Thursday 6 October 2016

Up on the Roof

The saga of the north facing ventilation continues!

In an attempt to minimise direct rain penetration, in consultation with the boss of the window frame company, the builder devised a canopy extension system for the three vents. This was fabricated off site and then installed and welded up on site. In addition to providing a degree of shelter to the vent opening, it was also to provide a way to retain the soil covering over the waterproofing layer on the ventilation shafts.

Some of the welds gave out within a week without any rain adding weight to the structure!

The window frame company's contribution, after much deliberation, was to come along and drill and plug a number of "drainage" holes at the bottom of the frame supporting the outer "doors" so that if water does penetrate it will drain away rather than accumulate. Given that the earth level adjacent to these frames is only a little below the base of the frames the potential problem in heavy rain is obvious!

So now, an initially straightforward solution of using windows as a ventilation system requires an additional "door" opening from outside, with drainage holes drilled in the frame, and a canopy system to limit direct rain penetration for each of the three ventilation shafts.

This is getting unreal. 

To add to this whole saga is the fact that the mechanisms to open the vents from inside the house are not fit for purpose. It has not proved possible using the long thin winding handle to exert sufficient pressure to consistently fully close the vents. On top of that the mechanisms themselves have started to break!!

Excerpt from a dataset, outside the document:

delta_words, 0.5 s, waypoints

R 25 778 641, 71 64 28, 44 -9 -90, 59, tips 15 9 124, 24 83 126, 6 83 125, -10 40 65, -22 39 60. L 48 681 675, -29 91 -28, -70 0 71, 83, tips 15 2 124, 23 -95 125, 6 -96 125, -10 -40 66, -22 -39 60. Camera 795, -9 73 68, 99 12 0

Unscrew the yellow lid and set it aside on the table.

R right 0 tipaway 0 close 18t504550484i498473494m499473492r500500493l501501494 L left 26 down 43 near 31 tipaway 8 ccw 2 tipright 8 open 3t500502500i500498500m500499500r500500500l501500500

The result has been that the vents have not been used throughout the long hot summer as it was too great a risk to not be able to fully close the windows, especially given last year's torrential summer rain and the resulting flooding of the house. (See earlier post).

A rethink is required.

When the roof was covered with its earth sheltering layer, the section of the roof at the front of the house was overfilled with earth. The result was that when there was heavy rain, washing down the hillside and across the roof, water and mud were washed over the parapet and ran down the front facing of the house, leaving muddy trails and depositing said mud and water onto the terrace. Whilst the discolouration of the front facing concrete helped to temper the stark outline of the house by blending it into the hillside, it was not a suitable long term arrangement that reflected the clean, sharp line design statement of the house!!

The solution, here, was to dig out 50cm of the soil against the front parapet to a depth of 20cm, set a narrow aluminium sheet "wall", with drainage holes drilled in it, some 15cm back from the parapet, fill the space between this "wall" and the earth covering with gravel to retain the soil but allow any water to flow through. A drilled drainage pipe was then bedded on gravel along the whole length of the house to collect and run off any accumulated water at either end of the house.

We are now awaiting some heavy rain to check that all works as planned.

And finally...

Whilst having a quiet lunch one day there was a loud crash from the room transmitted down the cook stove chimney. Fearing the worst, with the PV and water heater panels located where the sound seemed to originate from, I rushed up to the roof. What I found was that the thick polythene cover that had been battened into place as a temporary measure, to prevent soil and rocks falling into the light well when the earth sheltering was being put in place, had been ripped off by the high wind and a batten had collided with, and dented, the chimney stack. Hence the loud noise.

With this temporary cover removed, more light was penetrating into the study area and the removal of the greenhouse effect means that there is a cooler flow of air into this area. Which, given the problems with the north facing ventilation highlighted above, has proved most beneficial.

The latest attempt by builders to protect the north facing ventilation system from the ingress of rain and mud.

Problems remain with the flow of the soil used to cover the top of the ventilation  shafts. This is a week after job was completed and before any rain wash down.

After a week this welded seam on the aluminium overhang had given way. Again without rain to add any pressure.

The temporary "roof" over the light well was ripped off in the fierce summer winds.

The new look light well.

The new front of roof drainage system installed to prevent the flow of mud and water off the section of the roof that was overfilled when the earth sheltering was installed.

View, looking east, across the roof.